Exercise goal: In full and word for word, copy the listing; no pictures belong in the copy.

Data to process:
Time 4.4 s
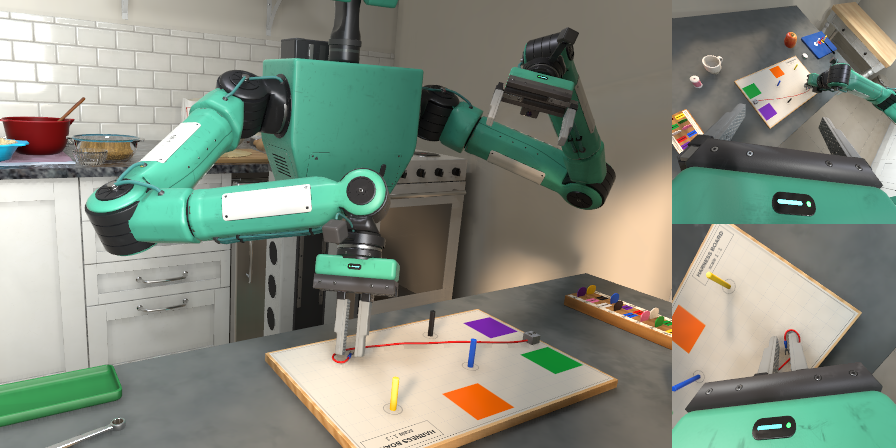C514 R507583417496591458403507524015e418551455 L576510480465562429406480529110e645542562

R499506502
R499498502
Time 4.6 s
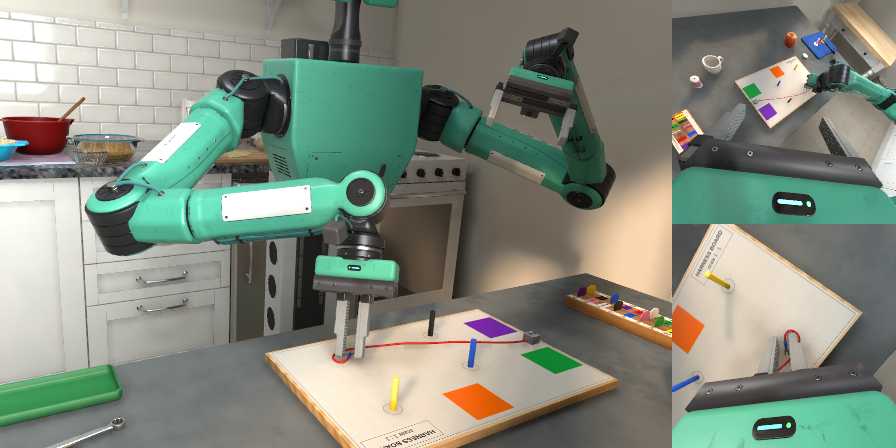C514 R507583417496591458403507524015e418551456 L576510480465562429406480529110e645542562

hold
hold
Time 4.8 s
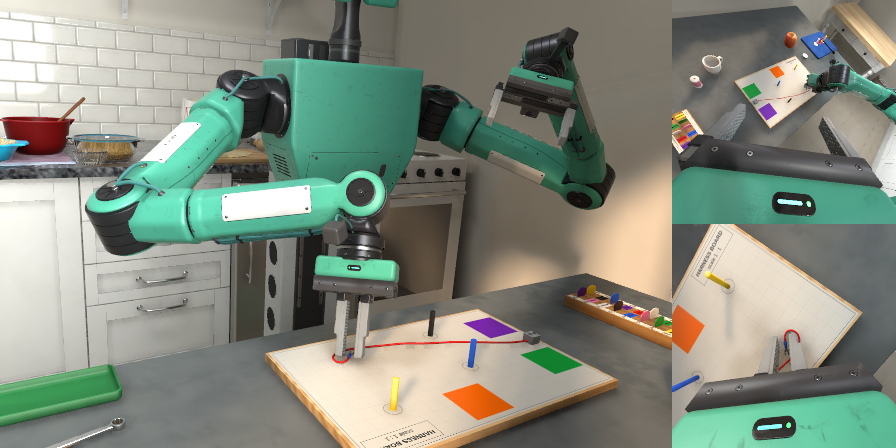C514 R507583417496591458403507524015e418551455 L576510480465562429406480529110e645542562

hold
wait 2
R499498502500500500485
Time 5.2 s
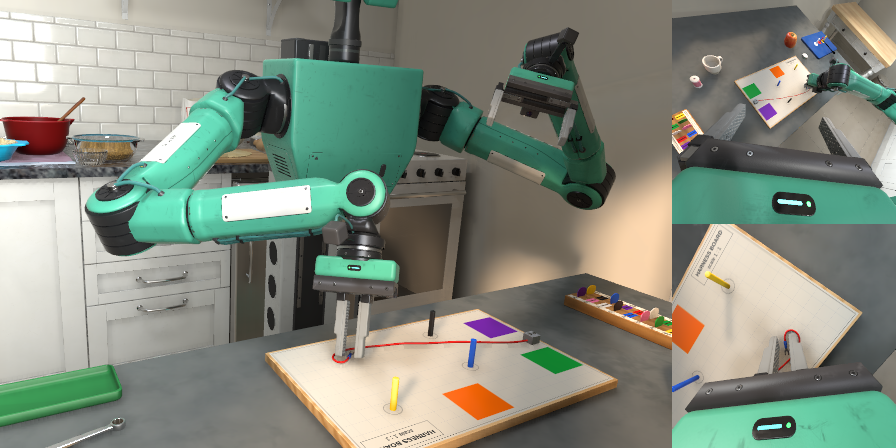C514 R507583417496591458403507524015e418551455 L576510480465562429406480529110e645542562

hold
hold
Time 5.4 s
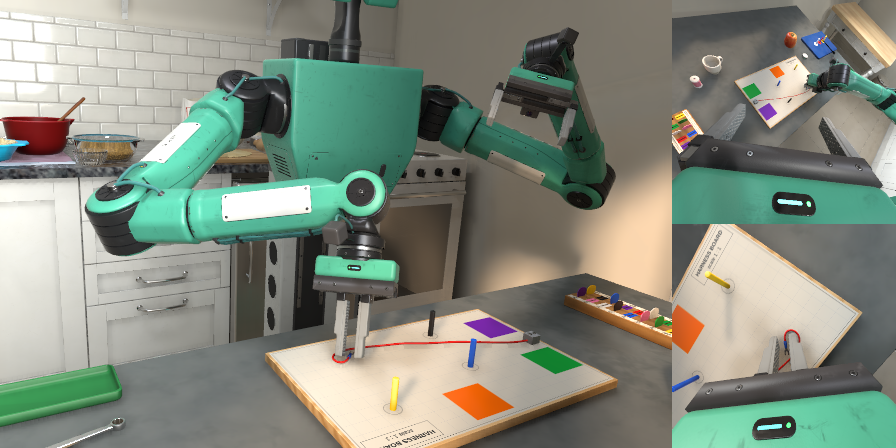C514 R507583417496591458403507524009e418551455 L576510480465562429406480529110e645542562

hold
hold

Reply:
Time 4.4 s
C514 R507583417496591458403507524015e418551455 L576510480465562429406480529110e645542562

R499506502
R499498502
Time 4.6 s
C514 R507583417496591458403507524015e418551456 L576510480465562429406480529110e645542562

hold
hold
Time 4.8 s
C514 R507583417496591458403507524015e418551455 L576510480465562429406480529110e645542562

hold
wait 2
R499498502500500500485
Time 5.2 s
C514 R507583417496591458403507524015e418551455 L576510480465562429406480529110e645542562

hold
hold
Time 5.4 s
C514 R507583417496591458403507524009e418551455 L576510480465562429406480529110e645542562

hold
hold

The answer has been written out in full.